I don’t have linux mint to test. Ubuntu has vendor supported ROCm and Fedora has upstreamed ROCm. I’ll be trying out the latest ROCm build to confirm on Ubuntu 22.04. Can’t wait for official support of 24.04
The AMD Adrenalin drivers for WSL2 do not support 6600 series as of yet and installing the linux headers in WSL2 only works by compiling them yourself (maybe update the tutorial on this or am I missing something?).
I’ll make it clearer. This is only tested on 7000 series as far as I know.

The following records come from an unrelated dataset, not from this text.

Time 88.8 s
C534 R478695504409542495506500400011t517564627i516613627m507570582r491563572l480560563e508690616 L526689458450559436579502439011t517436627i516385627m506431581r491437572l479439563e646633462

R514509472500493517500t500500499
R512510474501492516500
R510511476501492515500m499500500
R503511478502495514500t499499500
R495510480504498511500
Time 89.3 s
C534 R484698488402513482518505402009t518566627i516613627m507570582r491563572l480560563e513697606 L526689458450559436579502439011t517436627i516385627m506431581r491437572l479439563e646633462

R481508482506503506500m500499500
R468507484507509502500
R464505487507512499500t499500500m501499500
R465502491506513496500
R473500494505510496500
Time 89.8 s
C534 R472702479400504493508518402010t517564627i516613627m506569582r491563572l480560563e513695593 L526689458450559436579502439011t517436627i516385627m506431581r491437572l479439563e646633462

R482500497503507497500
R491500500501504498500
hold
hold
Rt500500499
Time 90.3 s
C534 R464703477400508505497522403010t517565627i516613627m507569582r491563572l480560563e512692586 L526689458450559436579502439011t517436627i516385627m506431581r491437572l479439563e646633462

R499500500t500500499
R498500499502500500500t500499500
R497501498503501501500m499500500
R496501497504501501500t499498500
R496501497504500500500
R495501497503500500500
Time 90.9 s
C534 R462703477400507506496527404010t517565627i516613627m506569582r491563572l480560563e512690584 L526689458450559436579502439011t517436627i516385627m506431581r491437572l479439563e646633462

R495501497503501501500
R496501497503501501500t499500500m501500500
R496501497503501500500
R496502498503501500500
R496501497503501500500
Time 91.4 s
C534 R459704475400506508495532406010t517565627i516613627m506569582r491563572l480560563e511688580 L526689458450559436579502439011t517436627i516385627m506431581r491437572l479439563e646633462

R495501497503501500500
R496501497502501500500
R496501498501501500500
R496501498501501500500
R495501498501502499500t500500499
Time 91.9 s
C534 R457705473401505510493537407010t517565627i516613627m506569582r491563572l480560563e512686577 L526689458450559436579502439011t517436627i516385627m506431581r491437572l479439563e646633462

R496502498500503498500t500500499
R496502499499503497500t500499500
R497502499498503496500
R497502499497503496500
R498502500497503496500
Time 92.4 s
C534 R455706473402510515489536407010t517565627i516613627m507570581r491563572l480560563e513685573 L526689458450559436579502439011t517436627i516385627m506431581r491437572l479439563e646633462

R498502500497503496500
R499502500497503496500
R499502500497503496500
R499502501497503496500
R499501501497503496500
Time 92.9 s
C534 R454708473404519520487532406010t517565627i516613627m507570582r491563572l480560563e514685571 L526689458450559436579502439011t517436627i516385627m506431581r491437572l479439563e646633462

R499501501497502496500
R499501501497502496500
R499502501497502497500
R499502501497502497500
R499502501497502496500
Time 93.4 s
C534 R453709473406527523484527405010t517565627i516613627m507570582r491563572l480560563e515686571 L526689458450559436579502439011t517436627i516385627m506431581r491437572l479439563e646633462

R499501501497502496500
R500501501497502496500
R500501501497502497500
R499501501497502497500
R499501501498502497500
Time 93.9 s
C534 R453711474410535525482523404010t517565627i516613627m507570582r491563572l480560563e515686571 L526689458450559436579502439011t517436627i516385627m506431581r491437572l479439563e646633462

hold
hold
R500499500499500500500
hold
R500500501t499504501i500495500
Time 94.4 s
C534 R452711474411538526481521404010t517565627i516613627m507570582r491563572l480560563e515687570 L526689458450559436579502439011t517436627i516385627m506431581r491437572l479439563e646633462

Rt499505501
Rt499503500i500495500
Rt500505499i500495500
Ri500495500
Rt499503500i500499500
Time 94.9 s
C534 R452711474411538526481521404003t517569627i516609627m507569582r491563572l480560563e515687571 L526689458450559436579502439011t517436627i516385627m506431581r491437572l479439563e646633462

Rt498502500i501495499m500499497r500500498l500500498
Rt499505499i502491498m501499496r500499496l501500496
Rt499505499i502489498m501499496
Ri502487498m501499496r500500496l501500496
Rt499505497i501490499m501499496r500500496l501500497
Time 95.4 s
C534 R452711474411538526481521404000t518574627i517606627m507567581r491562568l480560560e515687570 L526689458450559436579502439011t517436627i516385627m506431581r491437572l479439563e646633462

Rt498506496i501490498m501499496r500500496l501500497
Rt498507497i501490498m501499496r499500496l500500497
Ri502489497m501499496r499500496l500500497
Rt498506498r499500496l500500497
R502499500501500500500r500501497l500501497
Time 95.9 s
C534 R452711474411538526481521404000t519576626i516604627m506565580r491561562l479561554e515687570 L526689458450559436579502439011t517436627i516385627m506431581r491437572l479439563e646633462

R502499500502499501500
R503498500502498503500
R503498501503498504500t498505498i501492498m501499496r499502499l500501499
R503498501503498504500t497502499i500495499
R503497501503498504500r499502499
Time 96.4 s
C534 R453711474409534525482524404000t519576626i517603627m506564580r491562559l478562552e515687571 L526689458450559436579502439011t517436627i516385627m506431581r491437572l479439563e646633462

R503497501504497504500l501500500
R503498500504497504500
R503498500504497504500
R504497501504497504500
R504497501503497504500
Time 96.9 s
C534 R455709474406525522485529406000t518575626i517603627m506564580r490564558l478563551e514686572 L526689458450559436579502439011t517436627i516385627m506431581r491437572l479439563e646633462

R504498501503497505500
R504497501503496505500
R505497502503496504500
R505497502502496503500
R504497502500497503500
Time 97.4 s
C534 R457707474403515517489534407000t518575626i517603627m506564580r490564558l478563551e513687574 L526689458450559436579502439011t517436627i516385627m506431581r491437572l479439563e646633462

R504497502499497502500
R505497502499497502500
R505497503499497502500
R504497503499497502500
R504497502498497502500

If someone has trouble with installing on UBUNTU 24: The ROCm drivers are still being built for UBUNTU v22.04. Solution can be found here: https://askubuntu.com/questions/1517236/rocm-not-working-on-ubuntu-24-04-desktop
We’re keeping a close eye on this and as 24.04 gets supported we’ll update our post! ty!
Works perfectly on Ubuntu 24.04LTS with a 7900XT – StarXterminator went from 3m16s to 13s (roughly 25x speed!), thank you very much Byron!
Hi! How did you get kernel 6.6 on Ubuntu 22.04? The mainline kernel doesn’t work due to wrong libc version. I managed to get it manually compiled and installed, but when I install rocm, dkms complains about unsupported kernel. Should I try Ubuntu 24.04 instead? Thanks!
Thanks for sharing this guide! I am on WSL2 Windows 11 and have 24.04 LTS installed. PixInsight is already installed. When I try to start following your guide with the line below:
sudo apt install “linux-headers-$(uname -r)” “linux-modules-extra-$(uname -r)”
I get
Reading package lists… Done
Building dependency tree… Done
Reading state information… Done
E: Unable to locate package linux-headers-5.15.153.1-microsoft-standard-WSL2
E: Couldn’t find any package by glob ‘linux-headers-5.15.153.1-microsoft-standard-WSL2’
E: Unable to locate package linux-modules-extra-5.15.153.1-microsoft-standard-WSL2
Any ideas on what to do in this case?
The 24.04 stuff was just recently added to support, i’ll update the guide over the next few days to reference 24.04 support.